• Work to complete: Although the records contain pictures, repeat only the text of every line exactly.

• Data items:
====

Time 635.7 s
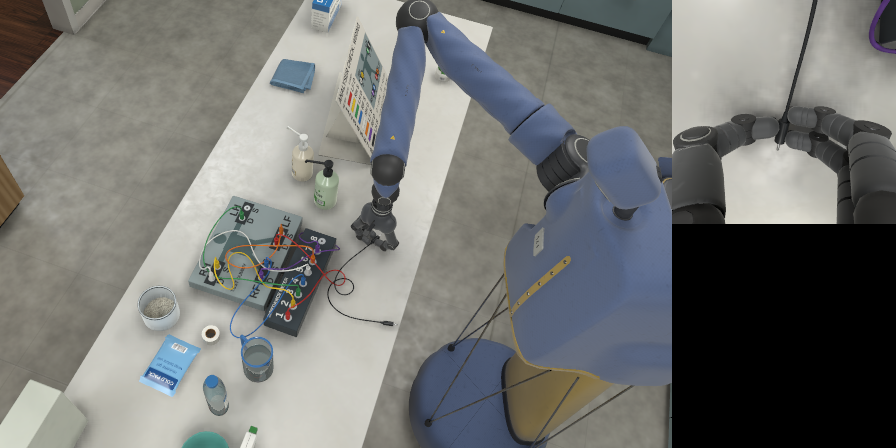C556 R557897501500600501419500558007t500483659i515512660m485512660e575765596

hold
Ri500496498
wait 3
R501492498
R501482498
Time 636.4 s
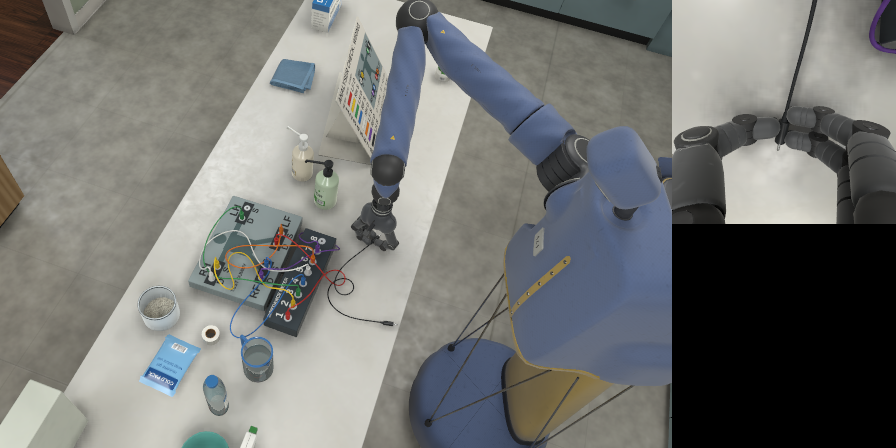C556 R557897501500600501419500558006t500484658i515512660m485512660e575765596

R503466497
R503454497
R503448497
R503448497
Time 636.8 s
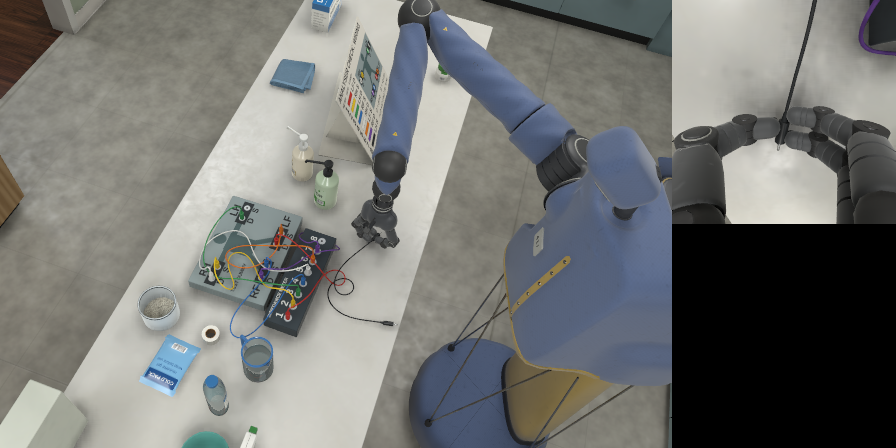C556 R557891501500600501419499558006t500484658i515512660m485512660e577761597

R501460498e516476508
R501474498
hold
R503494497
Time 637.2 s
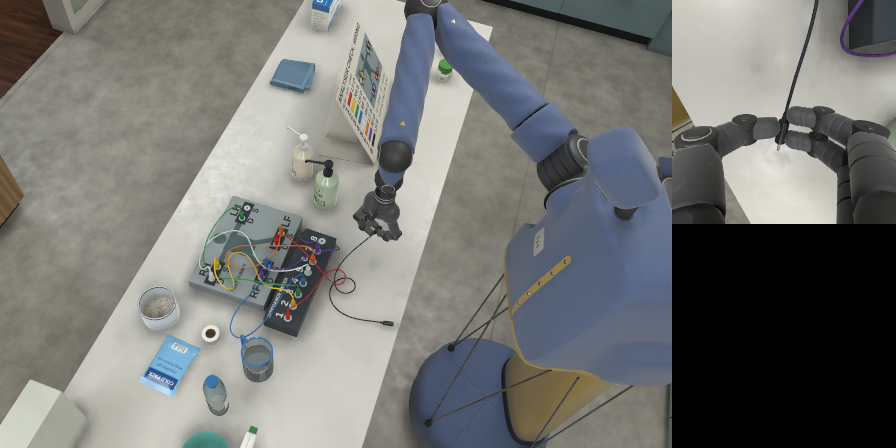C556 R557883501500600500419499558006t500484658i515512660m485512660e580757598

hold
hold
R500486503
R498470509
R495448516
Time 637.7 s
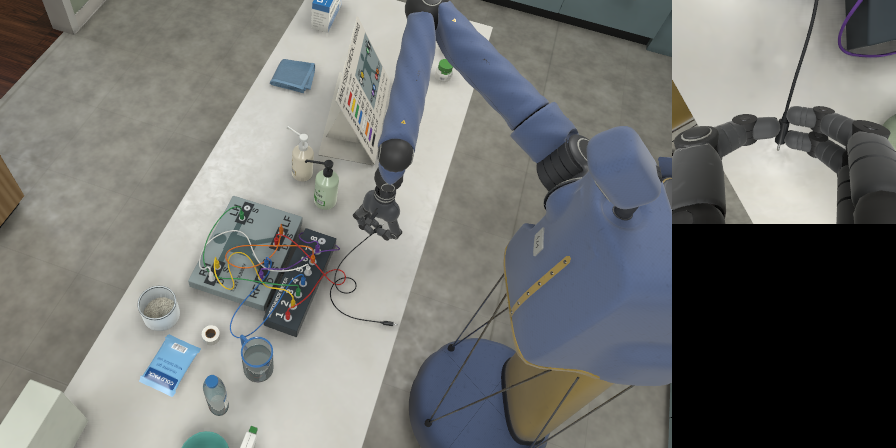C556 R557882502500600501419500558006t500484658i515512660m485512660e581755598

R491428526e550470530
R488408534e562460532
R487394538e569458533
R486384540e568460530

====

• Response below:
Time 635.7 s
C556 R557897501500600501419500558007t500483659i515512660m485512660e575765596

hold
Ri500496498
wait 3
R501492498
R501482498
Time 636.4 s
C556 R557897501500600501419500558006t500484658i515512660m485512660e575765596

R503466497
R503454497
R503448497
R503448497
Time 636.8 s
C556 R557891501500600501419499558006t500484658i515512660m485512660e577761597

R501460498e516476508
R501474498
hold
R503494497
Time 637.2 s
C556 R557883501500600500419499558006t500484658i515512660m485512660e580757598

hold
hold
R500486503
R498470509
R495448516
Time 637.7 s
C556 R557882502500600501419500558006t500484658i515512660m485512660e581755598

R491428526e550470530
R488408534e562460532
R487394538e569458533
R486384540e568460530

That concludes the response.